Все грузы принадлежали ограниченному числу тыловых счастливчиков, которым предстояло в близком будущем потерять эти свои сокровища и удирать из Новороссийска в чем мать родила. Казалось бы, дело стояло так просто: надо было разбить на роты эти приблизительно две с половиной тысячи боеспособных людей и отправить завтра же на фронт. Но это могла сделать лишь законная Царская власть. Получилась же толпа, сброд людей, обремененных семьями, которые требовали, чтобы их защищали и спасали, а сами в лучшем случае мечтали только лучше устроиться в тылу.

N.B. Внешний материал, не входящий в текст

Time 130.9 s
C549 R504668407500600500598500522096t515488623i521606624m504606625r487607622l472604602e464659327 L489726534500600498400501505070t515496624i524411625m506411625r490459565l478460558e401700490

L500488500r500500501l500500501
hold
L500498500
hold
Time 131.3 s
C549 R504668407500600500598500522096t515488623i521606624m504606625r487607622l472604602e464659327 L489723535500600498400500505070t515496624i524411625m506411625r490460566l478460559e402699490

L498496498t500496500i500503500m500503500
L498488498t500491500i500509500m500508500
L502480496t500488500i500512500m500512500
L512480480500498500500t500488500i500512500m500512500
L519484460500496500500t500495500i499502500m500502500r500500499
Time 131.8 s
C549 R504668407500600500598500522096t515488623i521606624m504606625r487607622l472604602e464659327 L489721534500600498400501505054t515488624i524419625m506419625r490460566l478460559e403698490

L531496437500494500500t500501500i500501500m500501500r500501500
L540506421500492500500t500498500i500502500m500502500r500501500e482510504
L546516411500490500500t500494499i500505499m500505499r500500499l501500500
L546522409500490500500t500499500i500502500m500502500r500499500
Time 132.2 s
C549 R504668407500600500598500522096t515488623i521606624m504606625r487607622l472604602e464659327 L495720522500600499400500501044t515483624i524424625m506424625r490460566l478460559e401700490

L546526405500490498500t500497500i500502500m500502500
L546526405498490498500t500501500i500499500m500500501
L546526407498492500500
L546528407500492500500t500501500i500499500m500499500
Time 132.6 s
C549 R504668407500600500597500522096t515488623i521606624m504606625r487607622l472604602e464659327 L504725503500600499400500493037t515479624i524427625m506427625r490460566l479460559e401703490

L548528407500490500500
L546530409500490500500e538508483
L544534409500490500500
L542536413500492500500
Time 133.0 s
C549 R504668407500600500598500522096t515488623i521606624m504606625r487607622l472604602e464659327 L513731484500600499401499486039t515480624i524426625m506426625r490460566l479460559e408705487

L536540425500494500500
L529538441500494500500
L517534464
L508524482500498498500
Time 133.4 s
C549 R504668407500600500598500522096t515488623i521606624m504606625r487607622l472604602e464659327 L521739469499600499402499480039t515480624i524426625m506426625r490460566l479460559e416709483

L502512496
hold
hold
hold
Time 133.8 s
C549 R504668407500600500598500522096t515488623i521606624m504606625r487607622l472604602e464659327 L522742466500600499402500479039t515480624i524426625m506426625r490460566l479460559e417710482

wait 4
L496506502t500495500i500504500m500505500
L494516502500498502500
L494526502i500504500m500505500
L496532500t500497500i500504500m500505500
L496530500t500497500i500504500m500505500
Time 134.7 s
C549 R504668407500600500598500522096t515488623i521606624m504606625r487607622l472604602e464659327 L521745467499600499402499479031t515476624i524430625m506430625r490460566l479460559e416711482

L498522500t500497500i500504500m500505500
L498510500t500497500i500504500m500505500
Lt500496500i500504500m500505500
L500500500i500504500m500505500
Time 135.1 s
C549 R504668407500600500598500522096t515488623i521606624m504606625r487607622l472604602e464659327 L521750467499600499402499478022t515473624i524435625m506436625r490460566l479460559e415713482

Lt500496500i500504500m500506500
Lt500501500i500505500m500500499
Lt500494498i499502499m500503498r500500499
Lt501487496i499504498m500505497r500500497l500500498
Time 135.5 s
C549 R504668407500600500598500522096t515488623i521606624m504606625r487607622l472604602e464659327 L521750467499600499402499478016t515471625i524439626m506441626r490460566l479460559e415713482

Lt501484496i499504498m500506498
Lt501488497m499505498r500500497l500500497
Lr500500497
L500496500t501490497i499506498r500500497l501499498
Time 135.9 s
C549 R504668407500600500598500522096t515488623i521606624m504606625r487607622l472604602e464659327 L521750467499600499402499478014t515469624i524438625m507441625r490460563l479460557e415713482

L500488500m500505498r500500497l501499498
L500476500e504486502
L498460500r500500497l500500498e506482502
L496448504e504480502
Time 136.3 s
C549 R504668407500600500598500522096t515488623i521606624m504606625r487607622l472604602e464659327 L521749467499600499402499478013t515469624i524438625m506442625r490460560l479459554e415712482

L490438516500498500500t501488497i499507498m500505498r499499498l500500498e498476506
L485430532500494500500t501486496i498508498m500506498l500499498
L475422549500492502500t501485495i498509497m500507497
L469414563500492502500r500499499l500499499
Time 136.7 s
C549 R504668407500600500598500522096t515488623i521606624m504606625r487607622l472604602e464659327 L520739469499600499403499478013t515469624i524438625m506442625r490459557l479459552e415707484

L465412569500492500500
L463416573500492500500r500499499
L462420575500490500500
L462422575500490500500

В Новороссийске еще не было анархии. Это был обычный тыловой бивак. Военного здесь было больше, чем в Одессе. Двигались обозы, автомобили. Вплотную к кораблям подходили поезда. Грузили и разгружали. Повсюду встречались группы англичан - этих злых демонов России. Господствовал всюду военный элемент, но много было и беженцев. На Серебряковской улице можно было встретить «весь Харьков». И в числе имен я слышал вовсе не имена черносотенцев старого режима, а либеральных общественных деятелей. Они, следовательно, уходили от большевиков. Здесь были мои коллеги: известный врач из Харькова доктор Френкель и старый мой товарищ, такой же старый революционер, профессор Коршун. Общество друг друга знало. Я был тоже харьковец и был когда-то там главным врачом губернской земской больницы.

Совершенно неправильно усмотрит читатель в этой жизни одно ужасное. Были здесь и хорошие странички. А многого и самого скверного и безотрадного участник событий не сознавал, так как многие не сознавали и своего падения. Впечатления были сильны и скоропреходящи. Их не успевали анализировать. Жили минутой, не схватывая размах швырявшей их катастрофы.

Если бы им открыть тогда глаза на будущее, они бы ужаснулись и не поверили. Жизнь проще, чем она изображается на сцене и в кинематографе. Резкие происшествия растворяются в ленте обыденной жизни. Тогдашнее будущее, теперь давно превратившееся в прошлое, было гибель, страдание, разорение, нищета и унижение. Люди не сознавали своей обреченности, и в этом было их счастье.

Теперь люди уже не помогали друг другу, а заботились только о себе. Всюду, куда мы приезжали, мы заставали еще сносное положение, которое на наших глазах разваливалось. Симптомы всюду одни и те же: рост цен, исчезновение продуктов, голод.

Три дня, которые бушевал норд-ост, были унылы. Ветер нагонял то -ску. «На душе воцаряется мгла, ум, бездействуя, вяло тоскует» - вспомнились мне стихи Некрасова.

Я с генералом Розалион-Сошальским бродил по Новороссийску в поисках квартиры. Я никак не мог помириться с приемами нападения на хозяев, у которых искали квартиры, а добром не пускали.

Во время бешеной работы на пароходе я не замечал своего болезненного состояния, но теперь чувствовал себя неважно. Приходилось делать большие концы, и я утомлялся. Но надо было сдать больных, а потом позаботиться и о себе.